I'm trying to read data from a complicated XML file. I've reached this point, where I have a pyspark.sql.dataframe (call it xml1) with this arrangement:
RESPONSE:array
element:array
element:struct
VALUE:string
VARNAME:string
The xml1 dataframe looks like this:
[Row(RESPONSE=[[Row(VALUE='No', VARNAME='PROV_U'), Row(VALUE='Included', VARNAME='ADJSAMP'), Row(VALUE='65', VARNAME='AGE'), ...
When I use xml2=xml1.toPandas(), I get this:
RESPONSE
0 [[(No, PROV_U), (Included, ADJSAMP), (65, AGE)...

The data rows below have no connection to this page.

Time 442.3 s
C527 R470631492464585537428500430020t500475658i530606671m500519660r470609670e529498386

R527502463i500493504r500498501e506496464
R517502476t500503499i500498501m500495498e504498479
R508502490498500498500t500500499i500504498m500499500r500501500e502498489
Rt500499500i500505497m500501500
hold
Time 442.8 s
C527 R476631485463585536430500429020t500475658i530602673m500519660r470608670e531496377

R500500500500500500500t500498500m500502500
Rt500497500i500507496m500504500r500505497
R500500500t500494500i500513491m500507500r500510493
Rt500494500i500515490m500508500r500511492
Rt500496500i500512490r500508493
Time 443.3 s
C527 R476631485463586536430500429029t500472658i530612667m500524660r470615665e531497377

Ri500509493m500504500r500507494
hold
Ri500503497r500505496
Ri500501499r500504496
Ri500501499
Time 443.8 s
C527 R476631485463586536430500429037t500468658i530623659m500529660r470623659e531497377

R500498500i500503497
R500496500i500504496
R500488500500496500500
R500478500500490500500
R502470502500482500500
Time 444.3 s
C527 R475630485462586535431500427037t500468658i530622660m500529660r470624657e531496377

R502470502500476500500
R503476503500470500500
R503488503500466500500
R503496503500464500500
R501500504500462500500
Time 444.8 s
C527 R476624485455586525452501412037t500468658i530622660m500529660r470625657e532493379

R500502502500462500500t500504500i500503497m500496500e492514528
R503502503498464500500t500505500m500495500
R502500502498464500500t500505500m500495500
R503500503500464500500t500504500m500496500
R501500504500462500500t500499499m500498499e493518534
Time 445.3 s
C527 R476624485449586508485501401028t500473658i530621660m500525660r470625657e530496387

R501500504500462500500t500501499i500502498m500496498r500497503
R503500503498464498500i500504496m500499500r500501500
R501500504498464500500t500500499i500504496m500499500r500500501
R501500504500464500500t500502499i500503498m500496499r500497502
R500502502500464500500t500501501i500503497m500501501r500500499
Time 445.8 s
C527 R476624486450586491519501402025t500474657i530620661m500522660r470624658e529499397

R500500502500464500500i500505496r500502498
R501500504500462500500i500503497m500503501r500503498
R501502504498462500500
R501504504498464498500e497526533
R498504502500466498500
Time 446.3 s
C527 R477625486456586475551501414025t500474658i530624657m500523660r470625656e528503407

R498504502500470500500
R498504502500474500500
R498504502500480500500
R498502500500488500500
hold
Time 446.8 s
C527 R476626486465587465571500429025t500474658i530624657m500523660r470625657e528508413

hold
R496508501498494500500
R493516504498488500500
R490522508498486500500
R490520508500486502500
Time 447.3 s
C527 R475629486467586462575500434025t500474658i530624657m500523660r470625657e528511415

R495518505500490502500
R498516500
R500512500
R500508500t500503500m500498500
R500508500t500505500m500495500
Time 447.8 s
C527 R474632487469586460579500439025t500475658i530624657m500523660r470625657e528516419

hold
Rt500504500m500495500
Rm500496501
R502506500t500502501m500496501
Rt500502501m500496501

1 [[(Included, ADJSAMP), (71, AGE), ...
...
At a minimum, I would like to convert this to a Pandas dataframe with two columns VARNAME and VALUE. A better solution would be a dataframe with columns named with VARNAME values (such as PROV_U, ADJSAMP, AGE), with one row per RESPONSE. Helpful hints with names of correct Python terms in intermediate steps are appreciated!
To deal with array of structs explode is your answer. Here is link on how to use explode https://hadoopist.wordpress.com/2016/05/16/how-to-handle-nested-dataarray-of-structures-or-multiple-explodes-in-sparkscala-and-pyspark/